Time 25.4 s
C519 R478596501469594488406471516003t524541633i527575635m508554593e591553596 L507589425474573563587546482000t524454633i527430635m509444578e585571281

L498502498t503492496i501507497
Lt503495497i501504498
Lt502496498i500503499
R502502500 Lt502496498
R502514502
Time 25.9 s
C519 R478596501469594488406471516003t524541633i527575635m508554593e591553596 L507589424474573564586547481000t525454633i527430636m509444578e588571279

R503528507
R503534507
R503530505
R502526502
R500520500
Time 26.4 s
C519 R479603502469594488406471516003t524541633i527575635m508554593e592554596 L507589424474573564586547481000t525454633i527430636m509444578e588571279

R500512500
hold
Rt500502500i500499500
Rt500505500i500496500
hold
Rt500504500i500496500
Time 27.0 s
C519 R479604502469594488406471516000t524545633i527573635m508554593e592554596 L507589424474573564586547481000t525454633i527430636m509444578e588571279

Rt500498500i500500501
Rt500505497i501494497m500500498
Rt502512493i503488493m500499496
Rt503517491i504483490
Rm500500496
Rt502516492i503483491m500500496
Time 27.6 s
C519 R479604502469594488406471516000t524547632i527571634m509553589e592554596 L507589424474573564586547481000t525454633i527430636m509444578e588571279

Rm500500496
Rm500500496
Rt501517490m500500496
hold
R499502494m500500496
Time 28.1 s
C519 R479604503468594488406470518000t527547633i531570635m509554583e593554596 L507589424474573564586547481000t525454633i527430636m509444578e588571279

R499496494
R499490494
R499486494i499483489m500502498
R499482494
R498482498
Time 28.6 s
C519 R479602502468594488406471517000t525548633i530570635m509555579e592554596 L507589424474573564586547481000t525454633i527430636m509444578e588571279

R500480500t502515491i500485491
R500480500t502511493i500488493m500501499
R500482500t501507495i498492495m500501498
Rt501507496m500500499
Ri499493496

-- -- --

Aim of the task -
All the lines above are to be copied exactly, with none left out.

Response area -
Time 25.4 s
C519 R478596501469594488406471516003t524541633i527575635m508554593e591553596 L507589425474573563587546482000t524454633i527430635m509444578e585571281

L498502498t503492496i501507497
Lt503495497i501504498
Lt502496498i500503499
R502502500 Lt502496498
R502514502
Time 25.9 s
C519 R478596501469594488406471516003t524541633i527575635m508554593e591553596 L507589424474573564586547481000t525454633i527430636m509444578e588571279

R503528507
R503534507
R503530505
R502526502
R500520500
Time 26.4 s
C519 R479603502469594488406471516003t524541633i527575635m508554593e592554596 L507589424474573564586547481000t525454633i527430636m509444578e588571279

R500512500
hold
Rt500502500i500499500
Rt500505500i500496500
hold
Rt500504500i500496500
Time 27.0 s
C519 R479604502469594488406471516000t524545633i527573635m508554593e592554596 L507589424474573564586547481000t525454633i527430636m509444578e588571279

Rt500498500i500500501
Rt500505497i501494497m500500498
Rt502512493i503488493m500499496
Rt503517491i504483490
Rm500500496
Rt502516492i503483491m500500496
Time 27.6 s
C519 R479604502469594488406471516000t524547632i527571634m509553589e592554596 L507589424474573564586547481000t525454633i527430636m509444578e588571279

Rm500500496
Rm500500496
Rt501517490m500500496
hold
R499502494m500500496
Time 28.1 s
C519 R479604503468594488406470518000t527547633i531570635m509554583e593554596 L507589424474573564586547481000t525454633i527430636m509444578e588571279

R499496494
R499490494
R499486494i499483489m500502498
R499482494
R498482498
Time 28.6 s
C519 R479602502468594488406471517000t525548633i530570635m509555579e592554596 L507589424474573564586547481000t525454633i527430636m509444578e588571279

R500480500t502515491i500485491
R500480500t502511493i500488493m500501499
R500482500t501507495i498492495m500501498
Rt501507496m500500499
Ri499493496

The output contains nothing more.